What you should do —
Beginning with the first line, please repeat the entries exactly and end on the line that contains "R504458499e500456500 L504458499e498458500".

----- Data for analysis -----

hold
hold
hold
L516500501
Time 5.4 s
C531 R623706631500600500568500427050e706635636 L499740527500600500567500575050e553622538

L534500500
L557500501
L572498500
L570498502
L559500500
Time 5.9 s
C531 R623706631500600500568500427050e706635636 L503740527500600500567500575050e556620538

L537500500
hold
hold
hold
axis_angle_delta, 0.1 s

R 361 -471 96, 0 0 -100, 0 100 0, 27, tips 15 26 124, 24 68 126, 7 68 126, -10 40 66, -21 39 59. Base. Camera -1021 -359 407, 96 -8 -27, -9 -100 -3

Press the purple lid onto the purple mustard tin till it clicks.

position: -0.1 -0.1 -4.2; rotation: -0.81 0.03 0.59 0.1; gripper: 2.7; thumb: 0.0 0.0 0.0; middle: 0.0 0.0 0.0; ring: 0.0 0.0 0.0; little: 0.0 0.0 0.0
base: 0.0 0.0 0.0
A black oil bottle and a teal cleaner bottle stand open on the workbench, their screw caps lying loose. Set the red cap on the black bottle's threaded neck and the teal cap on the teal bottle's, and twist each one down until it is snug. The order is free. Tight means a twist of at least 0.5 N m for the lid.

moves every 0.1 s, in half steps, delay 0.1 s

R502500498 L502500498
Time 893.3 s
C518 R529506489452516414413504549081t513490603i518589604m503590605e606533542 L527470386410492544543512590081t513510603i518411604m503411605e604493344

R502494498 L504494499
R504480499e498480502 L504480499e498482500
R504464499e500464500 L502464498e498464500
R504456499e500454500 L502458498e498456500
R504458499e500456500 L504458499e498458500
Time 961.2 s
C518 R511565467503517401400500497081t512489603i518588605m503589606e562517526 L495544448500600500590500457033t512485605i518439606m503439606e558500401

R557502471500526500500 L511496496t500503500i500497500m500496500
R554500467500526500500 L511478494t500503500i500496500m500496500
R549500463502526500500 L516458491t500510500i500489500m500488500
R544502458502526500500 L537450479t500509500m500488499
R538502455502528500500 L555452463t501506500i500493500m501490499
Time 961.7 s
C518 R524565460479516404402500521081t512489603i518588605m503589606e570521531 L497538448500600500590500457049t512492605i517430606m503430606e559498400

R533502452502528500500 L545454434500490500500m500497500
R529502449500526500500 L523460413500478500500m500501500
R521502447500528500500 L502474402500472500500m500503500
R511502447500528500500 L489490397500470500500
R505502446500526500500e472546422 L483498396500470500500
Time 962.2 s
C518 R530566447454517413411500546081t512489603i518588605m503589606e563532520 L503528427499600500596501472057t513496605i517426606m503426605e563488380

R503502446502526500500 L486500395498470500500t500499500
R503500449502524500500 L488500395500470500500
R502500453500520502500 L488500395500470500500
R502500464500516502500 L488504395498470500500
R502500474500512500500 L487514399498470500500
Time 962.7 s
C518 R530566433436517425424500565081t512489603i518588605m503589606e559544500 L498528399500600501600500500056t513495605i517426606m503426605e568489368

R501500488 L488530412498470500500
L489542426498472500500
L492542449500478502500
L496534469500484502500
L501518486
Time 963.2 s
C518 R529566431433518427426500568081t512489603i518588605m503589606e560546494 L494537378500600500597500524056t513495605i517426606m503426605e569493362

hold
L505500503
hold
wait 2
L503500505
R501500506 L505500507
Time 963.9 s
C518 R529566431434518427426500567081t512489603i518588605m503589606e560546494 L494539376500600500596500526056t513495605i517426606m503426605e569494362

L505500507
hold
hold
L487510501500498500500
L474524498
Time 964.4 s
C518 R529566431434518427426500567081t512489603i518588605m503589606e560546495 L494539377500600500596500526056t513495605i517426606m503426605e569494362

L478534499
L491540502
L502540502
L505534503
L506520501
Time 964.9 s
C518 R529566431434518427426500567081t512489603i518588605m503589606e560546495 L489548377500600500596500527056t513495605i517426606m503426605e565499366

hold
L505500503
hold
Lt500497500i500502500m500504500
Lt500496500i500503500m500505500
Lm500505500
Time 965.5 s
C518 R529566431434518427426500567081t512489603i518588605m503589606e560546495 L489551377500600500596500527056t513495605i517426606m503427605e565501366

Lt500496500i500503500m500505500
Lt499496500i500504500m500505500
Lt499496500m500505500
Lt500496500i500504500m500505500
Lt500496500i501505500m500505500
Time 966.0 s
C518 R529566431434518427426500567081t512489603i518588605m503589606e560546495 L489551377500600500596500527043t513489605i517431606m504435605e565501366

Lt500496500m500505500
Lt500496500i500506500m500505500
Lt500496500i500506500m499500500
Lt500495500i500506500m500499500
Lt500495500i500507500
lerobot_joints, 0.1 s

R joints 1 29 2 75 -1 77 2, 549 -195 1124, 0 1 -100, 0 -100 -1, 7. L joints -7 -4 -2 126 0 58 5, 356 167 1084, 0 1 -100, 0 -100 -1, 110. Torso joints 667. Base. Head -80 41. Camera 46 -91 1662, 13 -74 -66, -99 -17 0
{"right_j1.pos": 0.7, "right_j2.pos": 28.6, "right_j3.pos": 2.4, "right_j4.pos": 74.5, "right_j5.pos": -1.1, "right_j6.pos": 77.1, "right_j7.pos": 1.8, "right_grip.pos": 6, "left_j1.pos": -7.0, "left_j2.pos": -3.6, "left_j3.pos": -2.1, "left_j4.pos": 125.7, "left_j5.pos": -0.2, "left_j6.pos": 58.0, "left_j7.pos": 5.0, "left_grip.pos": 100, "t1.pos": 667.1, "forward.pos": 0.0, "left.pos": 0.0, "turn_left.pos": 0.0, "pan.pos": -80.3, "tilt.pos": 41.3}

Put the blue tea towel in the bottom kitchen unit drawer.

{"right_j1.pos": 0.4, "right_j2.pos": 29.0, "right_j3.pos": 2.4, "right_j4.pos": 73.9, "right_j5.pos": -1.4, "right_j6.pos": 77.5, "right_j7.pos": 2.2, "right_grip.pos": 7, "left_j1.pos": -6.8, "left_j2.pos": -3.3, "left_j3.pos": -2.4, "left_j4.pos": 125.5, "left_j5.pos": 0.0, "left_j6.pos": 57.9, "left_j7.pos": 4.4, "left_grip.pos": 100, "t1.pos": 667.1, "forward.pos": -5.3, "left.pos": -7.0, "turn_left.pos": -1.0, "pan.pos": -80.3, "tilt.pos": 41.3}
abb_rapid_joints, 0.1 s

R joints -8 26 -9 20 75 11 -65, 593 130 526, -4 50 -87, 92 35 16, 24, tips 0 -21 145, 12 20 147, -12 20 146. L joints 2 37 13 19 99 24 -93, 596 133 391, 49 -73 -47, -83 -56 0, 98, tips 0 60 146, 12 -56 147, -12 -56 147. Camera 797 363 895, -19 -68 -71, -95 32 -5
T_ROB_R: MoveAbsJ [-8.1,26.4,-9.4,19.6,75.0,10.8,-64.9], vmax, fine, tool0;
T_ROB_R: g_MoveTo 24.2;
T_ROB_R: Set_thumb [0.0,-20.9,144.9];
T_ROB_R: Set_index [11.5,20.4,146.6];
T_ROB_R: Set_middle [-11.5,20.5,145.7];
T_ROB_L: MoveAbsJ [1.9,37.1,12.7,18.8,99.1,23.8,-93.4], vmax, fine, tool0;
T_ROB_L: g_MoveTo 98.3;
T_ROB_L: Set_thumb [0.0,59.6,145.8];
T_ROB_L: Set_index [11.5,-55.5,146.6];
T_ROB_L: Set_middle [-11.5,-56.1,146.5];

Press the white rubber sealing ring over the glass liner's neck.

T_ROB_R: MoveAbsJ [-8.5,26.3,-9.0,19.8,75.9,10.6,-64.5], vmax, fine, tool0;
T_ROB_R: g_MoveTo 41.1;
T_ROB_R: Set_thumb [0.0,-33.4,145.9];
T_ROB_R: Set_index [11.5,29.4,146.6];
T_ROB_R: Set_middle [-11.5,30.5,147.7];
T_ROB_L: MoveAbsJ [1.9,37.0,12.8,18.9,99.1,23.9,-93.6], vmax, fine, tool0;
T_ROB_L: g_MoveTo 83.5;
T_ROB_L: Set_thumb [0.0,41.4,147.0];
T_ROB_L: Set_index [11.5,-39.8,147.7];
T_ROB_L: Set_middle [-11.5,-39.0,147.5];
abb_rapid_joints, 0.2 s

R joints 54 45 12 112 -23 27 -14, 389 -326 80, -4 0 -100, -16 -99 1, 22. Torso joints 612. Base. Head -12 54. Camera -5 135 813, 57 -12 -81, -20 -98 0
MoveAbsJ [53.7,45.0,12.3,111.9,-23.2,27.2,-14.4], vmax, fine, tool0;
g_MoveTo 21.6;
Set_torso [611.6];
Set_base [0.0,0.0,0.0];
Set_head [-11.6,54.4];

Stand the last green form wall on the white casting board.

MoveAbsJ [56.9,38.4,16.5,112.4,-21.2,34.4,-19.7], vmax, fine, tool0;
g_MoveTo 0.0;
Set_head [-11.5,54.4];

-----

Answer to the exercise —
hold
hold
hold
L516500501
Time 5.4 s
C531 R623706631500600500568500427050e706635636 L499740527500600500567500575050e553622538

L534500500
L557500501
L572498500
L570498502
L559500500
Time 5.9 s
C531 R623706631500600500568500427050e706635636 L503740527500600500567500575050e556620538

L537500500
hold
hold
hold
axis_angle_delta, 0.1 s

R 361 -471 96, 0 0 -100, 0 100 0, 27, tips 15 26 124, 24 68 126, 7 68 126, -10 40 66, -21 39 59. Base. Camera -1021 -359 407, 96 -8 -27, -9 -100 -3

Press the purple lid onto the purple mustard tin till it clicks.

position: -0.1 -0.1 -4.2; rotation: -0.81 0.03 0.59 0.1; gripper: 2.7; thumb: 0.0 0.0 0.0; middle: 0.0 0.0 0.0; ring: 0.0 0.0 0.0; little: 0.0 0.0 0.0
base: 0.0 0.0 0.0
A black oil bottle and a teal cleaner bottle stand open on the workbench, their screw caps lying loose. Set the red cap on the black bottle's threaded neck and the teal cap on the teal bottle's, and twist each one down until it is snug. The order is free. Tight means a twist of at least 0.5 N m for the lid.

moves every 0.1 s, in half steps, delay 0.1 s

R502500498 L502500498
Time 893.3 s
C518 R529506489452516414413504549081t513490603i518589604m503590605e606533542 L527470386410492544543512590081t513510603i518411604m503411605e604493344

R502494498 L504494499
R504480499e498480502 L504480499e498482500
R504464499e500464500 L502464498e498464500
R504456499e500454500 L502458498e498456500
R504458499e500456500 L504458499e498458500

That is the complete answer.